Deployment’s target drift and feature drift can be retrieved separately using datarobot.models.TargetDrift
and datarobot.models.FeatureDrift
.
Use DATA_DRIFT_METRIC.ALL
to retrieve a list of supported metrics.
from datetime import datetime
from datarobot.enums import DATA_DRIFT_METRIC
from datarobot.models import Deployment, FeatureDrift
deployment = Deployment.get(deployment_id='5c939e08962d741e34f609f0')
target_drift = deployment.get_target_drift(
start_time=datetime(2019, 8, 1, hour=15),
end_time=datetime(2019, 8, 8, hour=15)
)
target_drift.drift_score
>>> 0.00408514
feature_drift_data = FeatureDrift.list(
deployment_id='5c939e08962d741e34f609f0',
start_time=datetime(2019, 8, 1, hour=15),
end_time=datetime(2019, 8, 8, hour=15),
metric=DATA_DRIFT_METRIC.HELLINGER
)
feature_drift = feature_drift_data[0]
feature_drift.name
>>> 'age'
feature_drift.drift_score
>>> 4.16981594
Accuracy¶
A collection of metrics are provided to measure the accuracy of a deployment’s predictions.
For deployments with classification model, use ACCURACY_METRIC.ALL_CLASSIFICATION
for all supported metrics;
in the case of deployment with regression model, use ACCURACY_METRIC.ALL_REGRESSION
instead.
Similarly with Service Stats, Accuracy
and AccuracyOverTime
are provided to retrieve all default accuracy metrics and how one single metric change over time.
from datetime import datetime
from datarobot.enums import ACCURACY_METRIC
from datarobot.helpers.partitioning_methods import construct_duration_string
from datarobot.models import Deployment
deployment = Deployment.get(deployment_id='5c939e08962d741e34f609f0')
accuracy = deployment.get_accuracy(
start_time=datetime(2019, 8, 1, hour=15),
end_time=datetime(2019, 8, 1, 15, 0)
)
accuracy[ACCURACY_METRIC.RMSE]
>>> 943.225
rmse = deployment.get_accuracy_over_time(
start_time=datetime(2019, 8, 1),
end_time=datetime(2019, 8, 3),
bucket_size=construct_duration_string(days=1),
metric=ACCURACY_METRIC.RMSE
)
rmse.bucket_values
>>> OrderedDict([(datetime.datetime(2019, 8, 1, 15, 0, tzinfo=tzutc()), 1777.190657),
(datetime.datetime(2019, 8, 2, 15, 0, tzinfo=tzutc()), 1613.140772)])
It is also possible to retrieve how multiple metrics changes over the same period of time, enabling easier side by side comparison across different metrics.
from datarobot.enums import ACCURACY_METRIC
from datarobot.models import Deployment
accuracy_over_time = AccuracyOverTime.get_as_dataframe(
ram_app.id, [ACCURACY_METRIC.RMSE, ACCURACY_METRIC.GAMMA_DEVIANCE, ACCURACY_METRIC.MAD])
Settings¶
Drift Tracking Settings¶
Drift tracking is used to help analyze and monitor the performance of a model after it is deployed.
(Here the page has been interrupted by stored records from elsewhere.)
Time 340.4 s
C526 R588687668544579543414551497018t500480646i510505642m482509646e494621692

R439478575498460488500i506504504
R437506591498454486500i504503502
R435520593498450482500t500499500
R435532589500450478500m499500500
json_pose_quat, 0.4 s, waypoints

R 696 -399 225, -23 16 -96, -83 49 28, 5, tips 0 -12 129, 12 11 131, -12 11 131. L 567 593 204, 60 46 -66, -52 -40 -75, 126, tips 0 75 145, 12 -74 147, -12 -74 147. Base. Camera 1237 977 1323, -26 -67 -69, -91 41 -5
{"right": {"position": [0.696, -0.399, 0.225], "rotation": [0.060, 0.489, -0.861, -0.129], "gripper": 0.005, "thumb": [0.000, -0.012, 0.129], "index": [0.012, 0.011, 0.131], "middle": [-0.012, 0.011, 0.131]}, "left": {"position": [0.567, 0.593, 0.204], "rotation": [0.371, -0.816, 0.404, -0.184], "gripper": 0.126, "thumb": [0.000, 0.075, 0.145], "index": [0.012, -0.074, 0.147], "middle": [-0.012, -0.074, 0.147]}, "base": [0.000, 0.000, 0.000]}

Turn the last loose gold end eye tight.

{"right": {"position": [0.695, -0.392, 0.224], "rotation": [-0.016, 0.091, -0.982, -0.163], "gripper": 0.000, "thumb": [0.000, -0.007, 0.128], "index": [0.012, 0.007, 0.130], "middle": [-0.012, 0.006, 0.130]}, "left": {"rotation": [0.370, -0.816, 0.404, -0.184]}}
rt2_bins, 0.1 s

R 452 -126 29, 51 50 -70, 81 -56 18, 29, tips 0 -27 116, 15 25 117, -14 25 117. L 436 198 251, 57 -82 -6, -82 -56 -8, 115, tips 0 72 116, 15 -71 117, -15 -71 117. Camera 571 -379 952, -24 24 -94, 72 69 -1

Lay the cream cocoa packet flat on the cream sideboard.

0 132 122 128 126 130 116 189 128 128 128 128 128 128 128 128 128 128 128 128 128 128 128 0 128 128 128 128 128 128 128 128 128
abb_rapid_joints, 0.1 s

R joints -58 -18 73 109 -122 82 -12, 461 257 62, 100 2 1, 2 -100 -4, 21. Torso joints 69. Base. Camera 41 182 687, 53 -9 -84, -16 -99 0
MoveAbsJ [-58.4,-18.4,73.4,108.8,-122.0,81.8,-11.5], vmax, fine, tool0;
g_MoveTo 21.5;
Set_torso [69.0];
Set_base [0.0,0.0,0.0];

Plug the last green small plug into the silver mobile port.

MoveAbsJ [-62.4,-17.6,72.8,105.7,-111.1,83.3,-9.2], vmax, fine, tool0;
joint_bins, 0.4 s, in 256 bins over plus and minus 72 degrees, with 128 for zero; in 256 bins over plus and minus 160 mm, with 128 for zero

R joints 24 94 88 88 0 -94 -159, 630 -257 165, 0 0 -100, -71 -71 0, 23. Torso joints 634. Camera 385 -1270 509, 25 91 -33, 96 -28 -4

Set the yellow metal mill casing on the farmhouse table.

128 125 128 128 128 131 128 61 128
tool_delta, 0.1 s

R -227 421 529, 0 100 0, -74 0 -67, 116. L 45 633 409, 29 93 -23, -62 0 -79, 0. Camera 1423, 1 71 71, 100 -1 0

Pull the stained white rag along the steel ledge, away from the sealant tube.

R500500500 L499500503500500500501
When the model of a deployment is replaced drift tracking status will not be altered.
Use get_drift_tracking_settings()
to retrieve the current tracking status for target drift and feature drift.
import datarobot as dr
deployment = dr.Deployment.get(deployment_id='5c939e08962d741e34f609f0')
settings = deployment.get_drift_tracking_settings()
settings
>>> {'target_drift': {'enabled': True}, 'feature_drift': {'enabled': True}}
Use update_drift_tracking_settings()
to update target drift and feature drift tracking status.
import datarobot as dr
deployment = dr.Deployment.get(deployment_id='5c939e08962d741e34f609f0')
deployment.update_drift_tracking_settings(target_drift_enabled=True, feature_drift_enabled=True)
Association ID Settings¶
Association ID is used to identify predictions, so that when actuals are acquired, accuracy can be calculated.
Use get_association_id_settings()
to retrieve current association ID settings.
import datarobot as dr
deployment = dr.Deployment.get(deployment_id='5c939e08962d741e34f609f0')
settings = deployment.get_association_id_settings()
settings
>>> {'column_names': ['application_id'], 'required_in_prediction_requests': True}
Use update_association_id_settings()
to update association ID settings.
import datarobot as dr
deployment = dr.Deployment.get(deployment_id='5c939e08962d741e34f609f0')
deployment.update_association_id_settings(column_names=['application_id'], required_in_prediction_requests=True)
Predictions By Forecast Date¶
Forecast date setting for the deployment.
Use get_predictions_by_forecast_date_settings()
to retrieve current predictions by forecast date settings.
import datarobot as dr
deployment = dr.Deployment.get(deployment_id='5c939e08962d741e34f609f0')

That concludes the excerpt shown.